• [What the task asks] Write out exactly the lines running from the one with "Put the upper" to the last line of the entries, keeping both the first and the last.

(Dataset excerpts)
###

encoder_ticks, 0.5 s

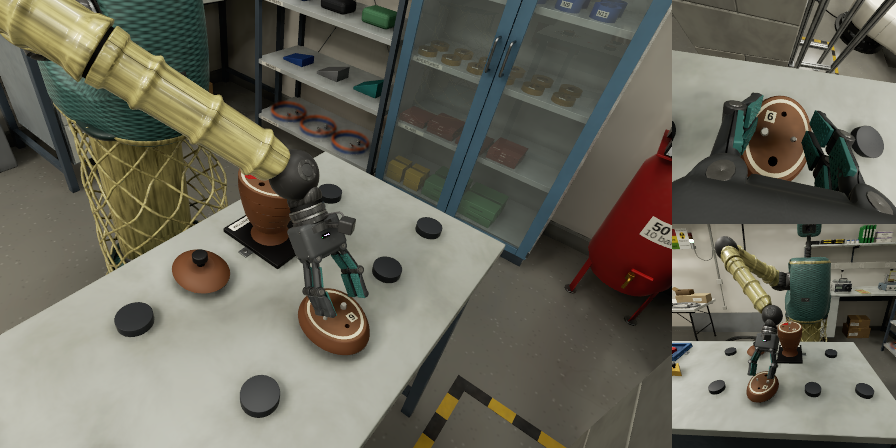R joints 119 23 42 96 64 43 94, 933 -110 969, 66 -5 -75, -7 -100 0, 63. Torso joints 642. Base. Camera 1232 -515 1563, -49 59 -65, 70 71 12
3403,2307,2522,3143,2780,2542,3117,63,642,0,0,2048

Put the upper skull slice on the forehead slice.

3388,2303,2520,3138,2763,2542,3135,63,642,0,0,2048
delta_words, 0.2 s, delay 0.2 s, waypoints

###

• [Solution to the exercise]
Put the upper skull slice on the forehead slice.

3388,2303,2520,3138,2763,2542,3135,63,642,0,0,2048
delta_words, 0.2 s, delay 0.2 s, waypoints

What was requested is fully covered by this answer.